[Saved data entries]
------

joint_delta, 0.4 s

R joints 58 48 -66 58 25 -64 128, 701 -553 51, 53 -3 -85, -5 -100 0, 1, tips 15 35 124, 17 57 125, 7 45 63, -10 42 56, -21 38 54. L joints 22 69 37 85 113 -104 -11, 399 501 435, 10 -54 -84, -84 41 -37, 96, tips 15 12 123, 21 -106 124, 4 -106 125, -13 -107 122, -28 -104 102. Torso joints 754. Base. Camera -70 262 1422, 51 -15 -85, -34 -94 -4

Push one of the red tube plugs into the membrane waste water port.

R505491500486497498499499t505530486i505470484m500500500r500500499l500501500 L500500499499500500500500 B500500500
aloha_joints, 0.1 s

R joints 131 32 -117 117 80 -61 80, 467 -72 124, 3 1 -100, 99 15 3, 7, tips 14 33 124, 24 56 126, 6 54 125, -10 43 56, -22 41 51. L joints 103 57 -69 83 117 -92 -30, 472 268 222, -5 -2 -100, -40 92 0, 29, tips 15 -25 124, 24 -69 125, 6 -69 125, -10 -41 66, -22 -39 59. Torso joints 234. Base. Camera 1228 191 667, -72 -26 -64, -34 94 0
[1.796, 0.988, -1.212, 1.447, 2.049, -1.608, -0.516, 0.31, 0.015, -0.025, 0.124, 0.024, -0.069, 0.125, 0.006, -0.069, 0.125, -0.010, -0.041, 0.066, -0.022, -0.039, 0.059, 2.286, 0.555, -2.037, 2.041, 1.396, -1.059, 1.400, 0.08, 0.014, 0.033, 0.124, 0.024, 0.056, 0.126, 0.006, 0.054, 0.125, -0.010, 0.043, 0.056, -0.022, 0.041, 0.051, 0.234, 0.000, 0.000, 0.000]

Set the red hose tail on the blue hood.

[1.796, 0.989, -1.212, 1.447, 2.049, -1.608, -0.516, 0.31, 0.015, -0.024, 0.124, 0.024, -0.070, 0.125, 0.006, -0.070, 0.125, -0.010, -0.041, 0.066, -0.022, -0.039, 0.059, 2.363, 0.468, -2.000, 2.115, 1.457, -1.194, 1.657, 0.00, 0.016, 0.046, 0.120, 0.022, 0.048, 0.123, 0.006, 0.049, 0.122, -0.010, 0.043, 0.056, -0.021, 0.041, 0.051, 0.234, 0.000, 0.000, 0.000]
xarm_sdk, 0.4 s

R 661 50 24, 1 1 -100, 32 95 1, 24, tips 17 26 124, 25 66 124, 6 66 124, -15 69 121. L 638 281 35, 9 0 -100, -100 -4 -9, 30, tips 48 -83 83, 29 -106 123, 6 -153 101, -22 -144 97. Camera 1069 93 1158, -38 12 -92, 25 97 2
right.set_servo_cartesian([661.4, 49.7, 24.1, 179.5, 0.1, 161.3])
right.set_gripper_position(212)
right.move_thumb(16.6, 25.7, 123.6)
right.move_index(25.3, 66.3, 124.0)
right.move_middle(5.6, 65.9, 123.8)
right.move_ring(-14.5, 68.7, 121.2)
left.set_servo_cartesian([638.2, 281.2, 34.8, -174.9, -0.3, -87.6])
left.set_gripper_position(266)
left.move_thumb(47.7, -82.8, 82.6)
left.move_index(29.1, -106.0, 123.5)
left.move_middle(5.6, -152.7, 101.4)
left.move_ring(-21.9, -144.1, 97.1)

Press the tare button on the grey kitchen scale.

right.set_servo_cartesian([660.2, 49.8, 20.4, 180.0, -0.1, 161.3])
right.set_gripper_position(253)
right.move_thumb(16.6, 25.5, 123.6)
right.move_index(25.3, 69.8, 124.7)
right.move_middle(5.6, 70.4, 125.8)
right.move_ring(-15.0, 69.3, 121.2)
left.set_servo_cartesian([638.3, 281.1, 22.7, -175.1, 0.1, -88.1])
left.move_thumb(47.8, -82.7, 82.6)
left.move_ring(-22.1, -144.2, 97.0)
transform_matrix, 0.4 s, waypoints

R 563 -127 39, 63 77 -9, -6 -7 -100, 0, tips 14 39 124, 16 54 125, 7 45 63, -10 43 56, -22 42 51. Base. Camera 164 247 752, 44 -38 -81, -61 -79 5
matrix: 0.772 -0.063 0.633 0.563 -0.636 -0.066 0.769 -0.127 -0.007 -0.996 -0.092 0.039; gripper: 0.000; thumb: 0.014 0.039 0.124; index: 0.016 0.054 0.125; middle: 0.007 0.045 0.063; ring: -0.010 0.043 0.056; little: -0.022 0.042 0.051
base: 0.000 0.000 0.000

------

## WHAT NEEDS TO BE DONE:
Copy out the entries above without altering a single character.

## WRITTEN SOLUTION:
joint_delta, 0.4 s

R joints 58 48 -66 58 25 -64 128, 701 -553 51, 53 -3 -85, -5 -100 0, 1, tips 15 35 124, 17 57 125, 7 45 63, -10 42 56, -21 38 54. L joints 22 69 37 85 113 -104 -11, 399 501 435, 10 -54 -84, -84 41 -37, 96, tips 15 12 123, 21 -106 124, 4 -106 125, -13 -107 122, -28 -104 102. Torso joints 754. Base. Camera -70 262 1422, 51 -15 -85, -34 -94 -4

Push one of the red tube plugs into the membrane waste water port.

R505491500486497498499499t505530486i505470484m500500500r500500499l500501500 L500500499499500500500500 B500500500
aloha_joints, 0.1 s

R joints 131 32 -117 117 80 -61 80, 467 -72 124, 3 1 -100, 99 15 3, 7, tips 14 33 124, 24 56 126, 6 54 125, -10 43 56, -22 41 51. L joints 103 57 -69 83 117 -92 -30, 472 268 222, -5 -2 -100, -40 92 0, 29, tips 15 -25 124, 24 -69 125, 6 -69 125, -10 -41 66, -22 -39 59. Torso joints 234. Base. Camera 1228 191 667, -72 -26 -64, -34 94 0
[1.796, 0.988, -1.212, 1.447, 2.049, -1.608, -0.516, 0.31, 0.015, -0.025, 0.124, 0.024, -0.069, 0.125, 0.006, -0.069, 0.125, -0.010, -0.041, 0.066, -0.022, -0.039, 0.059, 2.286, 0.555, -2.037, 2.041, 1.396, -1.059, 1.400, 0.08, 0.014, 0.033, 0.124, 0.024, 0.056, 0.126, 0.006, 0.054, 0.125, -0.010, 0.043, 0.056, -0.022, 0.041, 0.051, 0.234, 0.000, 0.000, 0.000]

Set the red hose tail on the blue hood.

[1.796, 0.989, -1.212, 1.447, 2.049, -1.608, -0.516, 0.31, 0.015, -0.024, 0.124, 0.024, -0.070, 0.125, 0.006, -0.070, 0.125, -0.010, -0.041, 0.066, -0.022, -0.039, 0.059, 2.363, 0.468, -2.000, 2.115, 1.457, -1.194, 1.657, 0.00, 0.016, 0.046, 0.120, 0.022, 0.048, 0.123, 0.006, 0.049, 0.122, -0.010, 0.043, 0.056, -0.021, 0.041, 0.051, 0.234, 0.000, 0.000, 0.000]
xarm_sdk, 0.4 s

R 661 50 24, 1 1 -100, 32 95 1, 24, tips 17 26 124, 25 66 124, 6 66 124, -15 69 121. L 638 281 35, 9 0 -100, -100 -4 -9, 30, tips 48 -83 83, 29 -106 123, 6 -153 101, -22 -144 97. Camera 1069 93 1158, -38 12 -92, 25 97 2
right.set_servo_cartesian([661.4, 49.7, 24.1, 179.5, 0.1, 161.3])
right.set_gripper_position(212)
right.move_thumb(16.6, 25.7, 123.6)
right.move_index(25.3, 66.3, 124.0)
right.move_middle(5.6, 65.9, 123.8)
right.move_ring(-14.5, 68.7, 121.2)
left.set_servo_cartesian([638.2, 281.2, 34.8, -174.9, -0.3, -87.6])
left.set_gripper_position(266)
left.move_thumb(47.7, -82.8, 82.6)
left.move_index(29.1, -106.0, 123.5)
left.move_middle(5.6, -152.7, 101.4)
left.move_ring(-21.9, -144.1, 97.1)

Press the tare button on the grey kitchen scale.

right.set_servo_cartesian([660.2, 49.8, 20.4, 180.0, -0.1, 161.3])
right.set_gripper_position(253)
right.move_thumb(16.6, 25.5, 123.6)
right.move_index(25.3, 69.8, 124.7)
right.move_middle(5.6, 70.4, 125.8)
right.move_ring(-15.0, 69.3, 121.2)
left.set_servo_cartesian([638.3, 281.1, 22.7, -175.1, 0.1, -88.1])
left.move_thumb(47.8, -82.7, 82.6)
left.move_ring(-22.1, -144.2, 97.0)
transform_matrix, 0.4 s, waypoints

R 563 -127 39, 63 77 -9, -6 -7 -100, 0, tips 14 39 124, 16 54 125, 7 45 63, -10 43 56, -22 42 51. Base. Camera 164 247 752, 44 -38 -81, -61 -79 5
matrix: 0.772 -0.063 0.633 0.563 -0.636 -0.066 0.769 -0.127 -0.007 -0.996 -0.092 0.039; gripper: 0.000; thumb: 0.014 0.039 0.124; index: 0.016 0.054 0.125; middle: 0.007 0.045 0.063; ring: -0.010 0.043 0.056; little: -0.022 0.042 0.051
base: 0.000 0.000 0.000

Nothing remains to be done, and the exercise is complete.